= Adah McMahan =

American doctor, suffragist and philanthropist

Adah McMahan (January 12, 1869 – June 24, 1942) was an American doctor, suffragist and philanthropist who served as a physician during World War I. She founded the Women's Overseas Hospital alongside members of the American Medical Women's Association, and volunteered in France. She advocated for municipal suffrage and would go on to fund an annual scholarship context for women over the age of twenty at Indiana University, her Alma mater.
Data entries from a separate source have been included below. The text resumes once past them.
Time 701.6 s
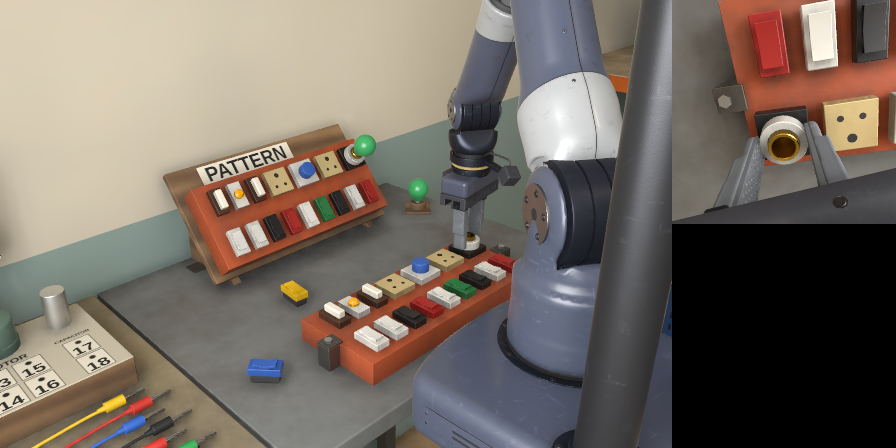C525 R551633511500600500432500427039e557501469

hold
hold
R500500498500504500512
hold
== Early life and education ==
McMahan was born on January 12, 1869, in Huntingburg, Indiana, to parents William Reed, a doctor, and Elizabeth Louise Helfrich McMahan. She graduated with a Bachelors of Arts in 1889, and her Masters of Arts in 1893, both from Indiana University. After a brief stint as a school teacher, she would return to Indiana University School of Medicine to begin her M.D, and would later transfer to the Women's Medical School of Northwestern University to graduate in 1857.

== Career ==
After graduating with her M.D, McMahan moved to Lafayette, Indiana, where she opened her medical practice, the Martha Home, which specialized in treating women's and children's' diseases.

She was an advocate for municipal suffrage, the appointment of women to municipal positions, and played an instrumental role in the appointment of a woman to the Lafayette School Board. She was politically active in Tippecanoe County, and greater Indiana, especially as one of the thirteen local women who held key leadership roles in the following three organisations: the Lafayette Charity Organization Society (LCOS), which would work to replace all-volunteer corps with professional social workers; the Free Kindergarten and Industrial School Association (FKISA); and the Martha Home.

Women doctors were only permitted to assist the World War I effort if they volunteered as nurses. In response, McMahan and other doctors from the American Women's Medical Association created the Women's Overseas Hospital and assisted at the French government. On, August 31, 1918, McMahan began a stint at the Cempuis Military Hospital for Gassed Men and later worked at the Épinal-Vosges. She was discharged on April 28, 1919.